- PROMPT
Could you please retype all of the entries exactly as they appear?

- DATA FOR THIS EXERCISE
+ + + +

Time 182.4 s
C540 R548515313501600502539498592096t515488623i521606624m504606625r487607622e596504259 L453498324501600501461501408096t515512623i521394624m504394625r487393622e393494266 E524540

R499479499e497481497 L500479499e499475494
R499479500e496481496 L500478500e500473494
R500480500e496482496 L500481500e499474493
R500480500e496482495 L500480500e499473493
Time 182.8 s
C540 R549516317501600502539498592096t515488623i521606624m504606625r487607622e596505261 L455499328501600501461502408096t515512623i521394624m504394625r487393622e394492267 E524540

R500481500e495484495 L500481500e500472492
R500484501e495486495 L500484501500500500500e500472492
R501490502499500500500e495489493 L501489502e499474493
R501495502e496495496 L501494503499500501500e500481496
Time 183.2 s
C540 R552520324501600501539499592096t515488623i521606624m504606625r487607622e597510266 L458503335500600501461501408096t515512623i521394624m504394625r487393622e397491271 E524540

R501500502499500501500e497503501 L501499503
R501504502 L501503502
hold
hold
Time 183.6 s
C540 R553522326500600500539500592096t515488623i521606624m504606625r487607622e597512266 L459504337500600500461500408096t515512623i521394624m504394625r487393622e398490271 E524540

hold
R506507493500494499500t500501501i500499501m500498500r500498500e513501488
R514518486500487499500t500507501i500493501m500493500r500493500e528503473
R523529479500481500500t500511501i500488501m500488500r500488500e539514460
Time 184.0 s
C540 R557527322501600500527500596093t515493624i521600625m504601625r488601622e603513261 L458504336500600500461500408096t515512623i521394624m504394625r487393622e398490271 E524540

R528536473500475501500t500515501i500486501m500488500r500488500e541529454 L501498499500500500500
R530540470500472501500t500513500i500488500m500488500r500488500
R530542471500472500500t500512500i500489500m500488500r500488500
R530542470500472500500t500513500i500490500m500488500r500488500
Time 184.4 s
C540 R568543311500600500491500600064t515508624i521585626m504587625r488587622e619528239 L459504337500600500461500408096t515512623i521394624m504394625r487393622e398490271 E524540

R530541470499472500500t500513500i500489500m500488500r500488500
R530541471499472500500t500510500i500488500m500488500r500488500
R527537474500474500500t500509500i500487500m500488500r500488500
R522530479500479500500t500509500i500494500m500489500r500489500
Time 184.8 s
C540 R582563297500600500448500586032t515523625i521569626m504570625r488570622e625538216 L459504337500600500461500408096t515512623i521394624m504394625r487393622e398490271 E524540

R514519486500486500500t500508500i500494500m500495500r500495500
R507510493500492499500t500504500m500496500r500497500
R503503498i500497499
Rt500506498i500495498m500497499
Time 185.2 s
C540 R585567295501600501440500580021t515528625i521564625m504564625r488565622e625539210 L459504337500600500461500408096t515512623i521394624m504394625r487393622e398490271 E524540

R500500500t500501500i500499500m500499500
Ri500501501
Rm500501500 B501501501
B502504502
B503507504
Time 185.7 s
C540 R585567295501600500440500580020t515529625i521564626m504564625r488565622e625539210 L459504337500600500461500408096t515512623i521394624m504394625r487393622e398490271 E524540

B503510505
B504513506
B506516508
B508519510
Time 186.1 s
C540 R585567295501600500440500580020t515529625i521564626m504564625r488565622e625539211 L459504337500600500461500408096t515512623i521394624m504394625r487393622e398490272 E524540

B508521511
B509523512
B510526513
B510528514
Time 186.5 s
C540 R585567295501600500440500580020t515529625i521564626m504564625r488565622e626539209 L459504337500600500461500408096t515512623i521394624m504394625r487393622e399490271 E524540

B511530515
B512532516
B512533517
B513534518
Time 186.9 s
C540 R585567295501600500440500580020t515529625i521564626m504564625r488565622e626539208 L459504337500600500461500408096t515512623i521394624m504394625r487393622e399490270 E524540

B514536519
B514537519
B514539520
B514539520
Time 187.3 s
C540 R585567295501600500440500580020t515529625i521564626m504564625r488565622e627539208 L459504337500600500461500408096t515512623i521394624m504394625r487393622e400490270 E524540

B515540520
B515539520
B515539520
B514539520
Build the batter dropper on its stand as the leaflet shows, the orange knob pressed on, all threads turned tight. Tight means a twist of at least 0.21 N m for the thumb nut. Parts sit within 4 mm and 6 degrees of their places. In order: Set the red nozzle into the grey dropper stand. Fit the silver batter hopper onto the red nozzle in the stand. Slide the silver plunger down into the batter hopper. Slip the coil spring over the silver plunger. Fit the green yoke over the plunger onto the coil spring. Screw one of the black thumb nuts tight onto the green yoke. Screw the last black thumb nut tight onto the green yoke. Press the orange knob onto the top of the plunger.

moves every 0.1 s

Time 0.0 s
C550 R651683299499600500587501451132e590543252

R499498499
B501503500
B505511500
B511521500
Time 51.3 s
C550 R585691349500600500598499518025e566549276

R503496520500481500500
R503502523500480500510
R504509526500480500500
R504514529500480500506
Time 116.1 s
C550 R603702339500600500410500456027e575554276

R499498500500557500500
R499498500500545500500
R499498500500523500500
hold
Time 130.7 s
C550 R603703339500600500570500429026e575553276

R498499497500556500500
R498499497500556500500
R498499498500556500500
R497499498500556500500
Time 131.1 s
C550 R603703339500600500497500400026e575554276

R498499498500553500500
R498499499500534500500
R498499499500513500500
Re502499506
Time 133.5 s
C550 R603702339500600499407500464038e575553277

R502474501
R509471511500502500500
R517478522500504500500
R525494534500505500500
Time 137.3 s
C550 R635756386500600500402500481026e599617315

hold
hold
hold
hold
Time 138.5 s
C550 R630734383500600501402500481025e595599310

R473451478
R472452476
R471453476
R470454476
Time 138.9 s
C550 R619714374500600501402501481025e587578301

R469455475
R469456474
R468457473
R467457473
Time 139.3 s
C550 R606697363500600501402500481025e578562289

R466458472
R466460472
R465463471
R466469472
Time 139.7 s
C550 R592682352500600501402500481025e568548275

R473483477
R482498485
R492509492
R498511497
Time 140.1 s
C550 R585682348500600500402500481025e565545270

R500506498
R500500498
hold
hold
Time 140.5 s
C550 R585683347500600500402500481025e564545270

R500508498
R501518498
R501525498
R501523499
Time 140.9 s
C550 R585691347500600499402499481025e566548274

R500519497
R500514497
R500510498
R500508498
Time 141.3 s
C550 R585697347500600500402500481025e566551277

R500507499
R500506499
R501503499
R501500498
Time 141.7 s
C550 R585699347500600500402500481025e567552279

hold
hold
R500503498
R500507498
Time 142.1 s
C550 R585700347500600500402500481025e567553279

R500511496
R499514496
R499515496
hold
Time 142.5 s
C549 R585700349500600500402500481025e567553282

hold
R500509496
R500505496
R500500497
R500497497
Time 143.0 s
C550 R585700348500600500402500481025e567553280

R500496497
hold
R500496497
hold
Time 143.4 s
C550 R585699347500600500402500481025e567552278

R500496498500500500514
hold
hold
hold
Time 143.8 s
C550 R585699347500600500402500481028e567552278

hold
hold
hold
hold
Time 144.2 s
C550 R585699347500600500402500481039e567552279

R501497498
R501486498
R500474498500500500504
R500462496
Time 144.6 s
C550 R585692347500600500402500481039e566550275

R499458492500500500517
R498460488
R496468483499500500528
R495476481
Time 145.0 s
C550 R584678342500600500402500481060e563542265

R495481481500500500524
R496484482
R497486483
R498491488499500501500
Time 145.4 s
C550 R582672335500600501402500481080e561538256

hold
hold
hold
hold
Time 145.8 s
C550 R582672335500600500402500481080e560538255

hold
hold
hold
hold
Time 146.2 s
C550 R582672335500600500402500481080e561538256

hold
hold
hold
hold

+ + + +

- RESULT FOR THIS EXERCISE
Time 182.4 s
C540 R548515313501600502539498592096t515488623i521606624m504606625r487607622e596504259 L453498324501600501461501408096t515512623i521394624m504394625r487393622e393494266 E524540

R499479499e497481497 L500479499e499475494
R499479500e496481496 L500478500e500473494
R500480500e496482496 L500481500e499474493
R500480500e496482495 L500480500e499473493
Time 182.8 s
C540 R549516317501600502539498592096t515488623i521606624m504606625r487607622e596505261 L455499328501600501461502408096t515512623i521394624m504394625r487393622e394492267 E524540

R500481500e495484495 L500481500e500472492
R500484501e495486495 L500484501500500500500e500472492
R501490502499500500500e495489493 L501489502e499474493
R501495502e496495496 L501494503499500501500e500481496
Time 183.2 s
C540 R552520324501600501539499592096t515488623i521606624m504606625r487607622e597510266 L458503335500600501461501408096t515512623i521394624m504394625r487393622e397491271 E524540

R501500502499500501500e497503501 L501499503
R501504502 L501503502
hold
hold
Time 183.6 s
C540 R553522326500600500539500592096t515488623i521606624m504606625r487607622e597512266 L459504337500600500461500408096t515512623i521394624m504394625r487393622e398490271 E524540

hold
R506507493500494499500t500501501i500499501m500498500r500498500e513501488
R514518486500487499500t500507501i500493501m500493500r500493500e528503473
R523529479500481500500t500511501i500488501m500488500r500488500e539514460
Time 184.0 s
C540 R557527322501600500527500596093t515493624i521600625m504601625r488601622e603513261 L458504336500600500461500408096t515512623i521394624m504394625r487393622e398490271 E524540

R528536473500475501500t500515501i500486501m500488500r500488500e541529454 L501498499500500500500
R530540470500472501500t500513500i500488500m500488500r500488500
R530542471500472500500t500512500i500489500m500488500r500488500
R530542470500472500500t500513500i500490500m500488500r500488500
Time 184.4 s
C540 R568543311500600500491500600064t515508624i521585626m504587625r488587622e619528239 L459504337500600500461500408096t515512623i521394624m504394625r487393622e398490271 E524540

R530541470499472500500t500513500i500489500m500488500r500488500
R530541471499472500500t500510500i500488500m500488500r500488500
R527537474500474500500t500509500i500487500m500488500r500488500
R522530479500479500500t500509500i500494500m500489500r500489500
Time 184.8 s
C540 R582563297500600500448500586032t515523625i521569626m504570625r488570622e625538216 L459504337500600500461500408096t515512623i521394624m504394625r487393622e398490271 E524540

R514519486500486500500t500508500i500494500m500495500r500495500
R507510493500492499500t500504500m500496500r500497500
R503503498i500497499
Rt500506498i500495498m500497499
Time 185.2 s
C540 R585567295501600501440500580021t515528625i521564625m504564625r488565622e625539210 L459504337500600500461500408096t515512623i521394624m504394625r487393622e398490271 E524540

R500500500t500501500i500499500m500499500
Ri500501501
Rm500501500 B501501501
B502504502
B503507504
Time 185.7 s
C540 R585567295501600500440500580020t515529625i521564626m504564625r488565622e625539210 L459504337500600500461500408096t515512623i521394624m504394625r487393622e398490271 E524540

B503510505
B504513506
B506516508
B508519510
Time 186.1 s
C540 R585567295501600500440500580020t515529625i521564626m504564625r488565622e625539211 L459504337500600500461500408096t515512623i521394624m504394625r487393622e398490272 E524540

B508521511
B509523512
B510526513
B510528514
Time 186.5 s
C540 R585567295501600500440500580020t515529625i521564626m504564625r488565622e626539209 L459504337500600500461500408096t515512623i521394624m504394625r487393622e399490271 E524540

B511530515
B512532516
B512533517
B513534518
Time 186.9 s
C540 R585567295501600500440500580020t515529625i521564626m504564625r488565622e626539208 L459504337500600500461500408096t515512623i521394624m504394625r487393622e399490270 E524540

B514536519
B514537519
B514539520
B514539520
Time 187.3 s
C540 R585567295501600500440500580020t515529625i521564626m504564625r488565622e627539208 L459504337500600500461500408096t515512623i521394624m504394625r487393622e400490270 E524540

B515540520
B515539520
B515539520
B514539520
Build the batter dropper on its stand as the leaflet shows, the orange knob pressed on, all threads turned tight. Tight means a twist of at least 0.21 N m for the thumb nut. Parts sit within 4 mm and 6 degrees of their places. In order: Set the red nozzle into the grey dropper stand. Fit the silver batter hopper onto the red nozzle in the stand. Slide the silver plunger down into the batter hopper. Slip the coil spring over the silver plunger. Fit the green yoke over the plunger onto the coil spring. Screw one of the black thumb nuts tight onto the green yoke. Screw the last black thumb nut tight onto the green yoke. Press the orange knob onto the top of the plunger.

moves every 0.1 s

Time 0.0 s
C550 R651683299499600500587501451132e590543252

R499498499
B501503500
B505511500
B511521500
Time 51.3 s
C550 R585691349500600500598499518025e566549276

R503496520500481500500
R503502523500480500510
R504509526500480500500
R504514529500480500506
Time 116.1 s
C550 R603702339500600500410500456027e575554276

R499498500500557500500
R499498500500545500500
R499498500500523500500
hold
Time 130.7 s
C550 R603703339500600500570500429026e575553276

R498499497500556500500
R498499497500556500500
R498499498500556500500
R497499498500556500500
Time 131.1 s
C550 R603703339500600500497500400026e575554276

R498499498500553500500
R498499499500534500500
R498499499500513500500
Re502499506
Time 133.5 s
C550 R603702339500600499407500464038e575553277

R502474501
R509471511500502500500
R517478522500504500500
R525494534500505500500
Time 137.3 s
C550 R635756386500600500402500481026e599617315

hold
hold
hold
hold
Time 138.5 s
C550 R630734383500600501402500481025e595599310

R473451478
R472452476
R471453476
R470454476
Time 138.9 s
C550 R619714374500600501402501481025e587578301

R469455475
R469456474
R468457473
R467457473
Time 139.3 s
C550 R606697363500600501402500481025e578562289

R466458472
R466460472
R465463471
R466469472
Time 139.7 s
C550 R592682352500600501402500481025e568548275

R473483477
R482498485
R492509492
R498511497
Time 140.1 s
C550 R585682348500600500402500481025e565545270

R500506498
R500500498
hold
hold
Time 140.5 s
C550 R585683347500600500402500481025e564545270

R500508498
R501518498
R501525498
R501523499
Time 140.9 s
C550 R585691347500600499402499481025e566548274

R500519497
R500514497
R500510498
R500508498
Time 141.3 s
C550 R585697347500600500402500481025e566551277

R500507499
R500506499
R501503499
R501500498
Time 141.7 s
C550 R585699347500600500402500481025e567552279

hold
hold
R500503498
R500507498
Time 142.1 s
C550 R585700347500600500402500481025e567553279

R500511496
R499514496
R499515496
hold
Time 142.5 s
C549 R585700349500600500402500481025e567553282

hold
R500509496
R500505496
R500500497
R500497497
Time 143.0 s
C550 R585700348500600500402500481025e567553280

R500496497
hold
R500496497
hold
Time 143.4 s
C550 R585699347500600500402500481025e567552278

R500496498500500500514
hold
hold
hold
Time 143.8 s
C550 R585699347500600500402500481028e567552278

hold
hold
hold
hold
Time 144.2 s
C550 R585699347500600500402500481039e567552279

R501497498
R501486498
R500474498500500500504
R500462496
Time 144.6 s
C550 R585692347500600500402500481039e566550275

R499458492500500500517
R498460488
R496468483499500500528
R495476481
Time 145.0 s
C550 R584678342500600500402500481060e563542265

R495481481500500500524
R496484482
R497486483
R498491488499500501500
Time 145.4 s
C550 R582672335500600501402500481080e561538256

hold
hold
hold
hold
Time 145.8 s
C550 R582672335500600500402500481080e560538255

hold
hold
hold
hold
Time 146.2 s
C550 R582672335500600500402500481080e561538256

hold
hold
hold
hold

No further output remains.